The RBA in my view is already a reluctant easer and will be happy to see data that doesn't propel it down an easing path they don't really want to follow. But the risks are still skewed to them having no option but to ease further.
Asia today
From Iris Pang regarding China "It is widely expected that the PBoC will cut the Loan Prime Rate by 10 basis points today following the rate cuts on the 7-day reverse repo and the MLF a few days ago. With ample liquidity in the market, the rate cut will put further downward pressure on lending rates.
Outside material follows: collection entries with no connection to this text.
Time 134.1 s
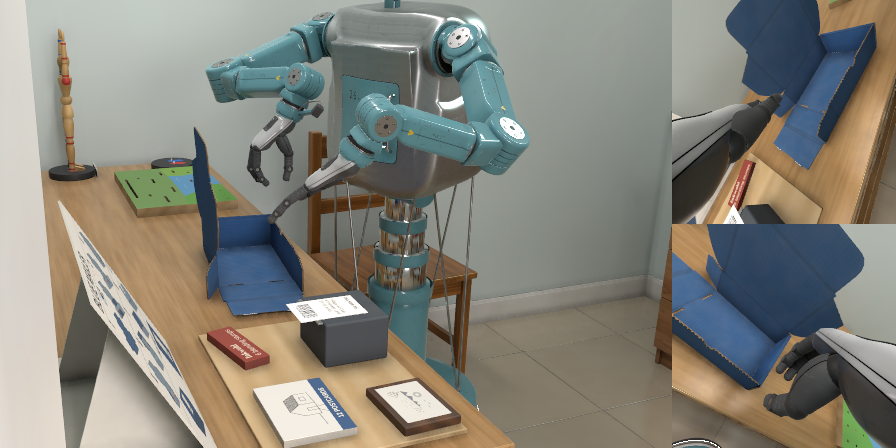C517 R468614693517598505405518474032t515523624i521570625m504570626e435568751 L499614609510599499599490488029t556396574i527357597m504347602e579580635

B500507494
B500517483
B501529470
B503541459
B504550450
This will be supportive for the economy but also could be a risk that money goes into areas for asset investment. We expect there be more guidelines for banks on lending to avoid a repeat of 2009’s flushed asset market by liquidity from banks loans".
And from Prakash Sakpal on Thailand: "Released yesterday, the minutes of the Bank of Thailand's last policy meeting on 5 February painted a gloomy outlook as the outbreak of Covid-19 is keeping the economy on a downward path this year. The minutes noted that “extra accommodative monetary policy at this juncture would be appropriate”, keeping our view of a 25bp BoT rate cut in the March meeting on track, the second cut this year".
Covid update
There is some good news and some bad news on Covid-19. The good news is that cases in China continue to decelerate, with no new cases in Shanghai overnight - one of a handful of cities outside Hubei that we include in our charts below. Elsewhere in China, the new case count continues to show signs of moderation.
Outside China though, the new case count has ticked up. I'm going to separate out the Diamond Princess cases from elsewhere, as they are effectively all quarantined anyway, and pose no further contagion risk except to other passengers on the ship.
But overnight, there were 20 more cases in Japan, 20 in South Korea, 3 each in Singapore and Hong Kong, and a further case in Taiwan. We also got 2 new cases and 2 deaths (I think these are all the same) in Iran. This adds to the 9 total cases in the UAE suggesting that the Middle East is a new area to watch for transmission.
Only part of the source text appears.